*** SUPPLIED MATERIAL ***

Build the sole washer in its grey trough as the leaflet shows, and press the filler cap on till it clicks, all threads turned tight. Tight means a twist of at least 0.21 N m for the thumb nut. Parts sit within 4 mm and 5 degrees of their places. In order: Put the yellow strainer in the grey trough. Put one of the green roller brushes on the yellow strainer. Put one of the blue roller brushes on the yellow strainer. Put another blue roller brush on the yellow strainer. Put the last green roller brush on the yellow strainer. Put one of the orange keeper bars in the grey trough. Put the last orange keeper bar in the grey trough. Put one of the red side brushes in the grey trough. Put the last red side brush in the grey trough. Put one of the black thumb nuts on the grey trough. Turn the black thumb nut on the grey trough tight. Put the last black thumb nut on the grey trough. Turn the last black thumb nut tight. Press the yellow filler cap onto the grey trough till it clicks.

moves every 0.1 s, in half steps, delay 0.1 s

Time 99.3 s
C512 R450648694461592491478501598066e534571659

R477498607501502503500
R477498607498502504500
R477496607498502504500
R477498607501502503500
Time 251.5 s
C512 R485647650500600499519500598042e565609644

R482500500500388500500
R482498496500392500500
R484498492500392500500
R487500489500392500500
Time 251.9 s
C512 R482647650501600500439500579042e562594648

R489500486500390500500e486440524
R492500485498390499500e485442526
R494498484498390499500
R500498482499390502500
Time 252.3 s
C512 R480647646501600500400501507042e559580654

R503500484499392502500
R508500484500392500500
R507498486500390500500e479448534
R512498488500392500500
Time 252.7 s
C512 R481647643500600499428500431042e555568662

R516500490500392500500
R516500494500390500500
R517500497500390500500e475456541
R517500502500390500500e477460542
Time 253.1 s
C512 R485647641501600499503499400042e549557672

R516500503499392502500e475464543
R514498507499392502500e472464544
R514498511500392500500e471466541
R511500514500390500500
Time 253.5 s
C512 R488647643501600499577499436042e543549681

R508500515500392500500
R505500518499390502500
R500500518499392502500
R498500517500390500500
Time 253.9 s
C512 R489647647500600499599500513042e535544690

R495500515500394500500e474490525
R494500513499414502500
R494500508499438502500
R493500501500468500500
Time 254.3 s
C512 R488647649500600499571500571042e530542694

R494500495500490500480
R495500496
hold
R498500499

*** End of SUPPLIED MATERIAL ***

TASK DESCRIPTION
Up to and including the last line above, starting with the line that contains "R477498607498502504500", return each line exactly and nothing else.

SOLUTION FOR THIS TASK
R477498607498502504500
R477496607498502504500
R477498607501502503500
Time 251.5 s
C512 R485647650500600499519500598042e565609644

R482500500500388500500
R482498496500392500500
R484498492500392500500
R487500489500392500500
Time 251.9 s
C512 R482647650501600500439500579042e562594648

R489500486500390500500e486440524
R492500485498390499500e485442526
R494498484498390499500
R500498482499390502500
Time 252.3 s
C512 R480647646501600500400501507042e559580654

R503500484499392502500
R508500484500392500500
R507498486500390500500e479448534
R512498488500392500500
Time 252.7 s
C512 R481647643500600499428500431042e555568662

R516500490500392500500
R516500494500390500500
R517500497500390500500e475456541
R517500502500390500500e477460542
Time 253.1 s
C512 R485647641501600499503499400042e549557672

R516500503499392502500e475464543
R514498507499392502500e472464544
R514498511500392500500e471466541
R511500514500390500500
Time 253.5 s
C512 R488647643501600499577499436042e543549681

R508500515500392500500
R505500518499390502500
R500500518499392502500
R498500517500390500500
Time 253.9 s
C512 R489647647500600499599500513042e535544690

R495500515500394500500e474490525
R494500513499414502500
R494500508499438502500
R493500501500468500500
Time 254.3 s
C512 R488647649500600499571500571042e530542694

R494500495500490500480
R495500496
hold
R498500499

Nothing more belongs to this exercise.